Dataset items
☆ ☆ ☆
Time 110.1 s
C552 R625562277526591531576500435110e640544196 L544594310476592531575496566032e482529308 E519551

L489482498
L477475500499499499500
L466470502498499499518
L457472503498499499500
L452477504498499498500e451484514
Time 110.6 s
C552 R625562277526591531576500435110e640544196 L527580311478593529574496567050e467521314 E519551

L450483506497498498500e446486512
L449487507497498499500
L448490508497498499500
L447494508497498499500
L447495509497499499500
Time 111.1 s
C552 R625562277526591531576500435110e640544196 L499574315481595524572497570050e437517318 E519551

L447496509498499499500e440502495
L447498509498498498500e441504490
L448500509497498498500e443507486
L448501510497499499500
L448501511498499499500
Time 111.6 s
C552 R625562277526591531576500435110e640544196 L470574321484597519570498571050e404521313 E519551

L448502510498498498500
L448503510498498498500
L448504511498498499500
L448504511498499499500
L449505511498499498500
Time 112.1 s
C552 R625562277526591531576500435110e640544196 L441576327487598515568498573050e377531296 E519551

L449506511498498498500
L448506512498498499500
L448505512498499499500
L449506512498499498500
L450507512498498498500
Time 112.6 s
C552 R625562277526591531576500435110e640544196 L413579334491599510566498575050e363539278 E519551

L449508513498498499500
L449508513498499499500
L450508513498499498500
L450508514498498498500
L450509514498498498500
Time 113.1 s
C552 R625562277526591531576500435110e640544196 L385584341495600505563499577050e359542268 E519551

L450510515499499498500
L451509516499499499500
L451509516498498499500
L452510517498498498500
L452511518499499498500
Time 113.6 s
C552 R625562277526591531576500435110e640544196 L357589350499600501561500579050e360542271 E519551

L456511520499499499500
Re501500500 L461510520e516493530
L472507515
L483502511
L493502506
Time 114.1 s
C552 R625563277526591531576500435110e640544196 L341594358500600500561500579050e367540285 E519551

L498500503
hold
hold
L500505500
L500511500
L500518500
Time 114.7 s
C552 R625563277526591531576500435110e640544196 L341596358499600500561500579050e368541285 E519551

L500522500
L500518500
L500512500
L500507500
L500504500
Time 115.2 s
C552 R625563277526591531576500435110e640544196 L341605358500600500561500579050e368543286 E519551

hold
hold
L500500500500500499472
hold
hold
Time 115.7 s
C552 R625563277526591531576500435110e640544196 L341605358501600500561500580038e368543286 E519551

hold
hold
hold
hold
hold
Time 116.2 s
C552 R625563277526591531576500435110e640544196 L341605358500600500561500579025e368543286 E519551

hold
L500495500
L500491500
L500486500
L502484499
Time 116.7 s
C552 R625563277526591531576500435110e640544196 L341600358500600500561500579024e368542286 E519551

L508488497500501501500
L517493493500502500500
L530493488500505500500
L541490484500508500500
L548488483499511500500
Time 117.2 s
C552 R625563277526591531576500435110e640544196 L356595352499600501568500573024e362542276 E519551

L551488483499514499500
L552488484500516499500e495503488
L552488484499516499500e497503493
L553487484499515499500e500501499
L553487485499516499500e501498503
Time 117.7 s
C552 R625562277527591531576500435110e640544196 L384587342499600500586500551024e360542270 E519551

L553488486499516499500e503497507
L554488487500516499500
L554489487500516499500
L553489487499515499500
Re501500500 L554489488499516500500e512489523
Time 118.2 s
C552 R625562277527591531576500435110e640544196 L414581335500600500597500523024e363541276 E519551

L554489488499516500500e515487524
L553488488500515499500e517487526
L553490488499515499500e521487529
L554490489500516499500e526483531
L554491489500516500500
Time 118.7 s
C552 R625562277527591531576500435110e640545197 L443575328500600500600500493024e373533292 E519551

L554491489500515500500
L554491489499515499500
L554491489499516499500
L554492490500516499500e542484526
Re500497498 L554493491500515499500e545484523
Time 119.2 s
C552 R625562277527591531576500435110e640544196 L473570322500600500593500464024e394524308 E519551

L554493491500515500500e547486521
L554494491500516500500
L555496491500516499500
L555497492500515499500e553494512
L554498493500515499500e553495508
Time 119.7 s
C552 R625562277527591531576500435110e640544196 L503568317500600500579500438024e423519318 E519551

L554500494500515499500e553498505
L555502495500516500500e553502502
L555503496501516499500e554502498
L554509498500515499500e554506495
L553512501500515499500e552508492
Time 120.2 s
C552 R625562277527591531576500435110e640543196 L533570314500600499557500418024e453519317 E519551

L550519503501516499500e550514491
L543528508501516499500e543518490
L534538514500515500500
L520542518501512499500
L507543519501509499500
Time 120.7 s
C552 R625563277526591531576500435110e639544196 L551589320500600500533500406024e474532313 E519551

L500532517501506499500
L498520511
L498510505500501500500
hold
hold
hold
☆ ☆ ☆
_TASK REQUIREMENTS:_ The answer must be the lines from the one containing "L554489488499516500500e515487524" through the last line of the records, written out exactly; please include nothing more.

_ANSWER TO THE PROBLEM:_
L554489488499516500500e515487524
L553488488500515499500e517487526
L553490488499515499500e521487529
L554490489500516499500e526483531
L554491489500516500500
Time 118.7 s
C552 R625562277527591531576500435110e640545197 L443575328500600500600500493024e373533292 E519551

L554491489500515500500
L554491489499515499500
L554491489499516499500
L554492490500516499500e542484526
Re500497498 L554493491500515499500e545484523
Time 119.2 s
C552 R625562277527591531576500435110e640544196 L473570322500600500593500464024e394524308 E519551

L554493491500515500500e547486521
L554494491500516500500
L555496491500516499500
L555497492500515499500e553494512
L554498493500515499500e553495508
Time 119.7 s
C552 R625562277527591531576500435110e640544196 L503568317500600500579500438024e423519318 E519551

L554500494500515499500e553498505
L555502495500516500500e553502502
L555503496501516499500e554502498
L554509498500515499500e554506495
L553512501500515499500e552508492
Time 120.2 s
C552 R625562277527591531576500435110e640543196 L533570314500600499557500418024e453519317 E519551

L550519503501516499500e550514491
L543528508501516499500e543518490
L534538514500515500500
L520542518501512499500
L507543519501509499500
Time 120.7 s
C552 R625563277526591531576500435110e639544196 L551589320500600500533500406024e474532313 E519551

L500532517501506499500
L498520511
L498510505500501500500
hold
hold
hold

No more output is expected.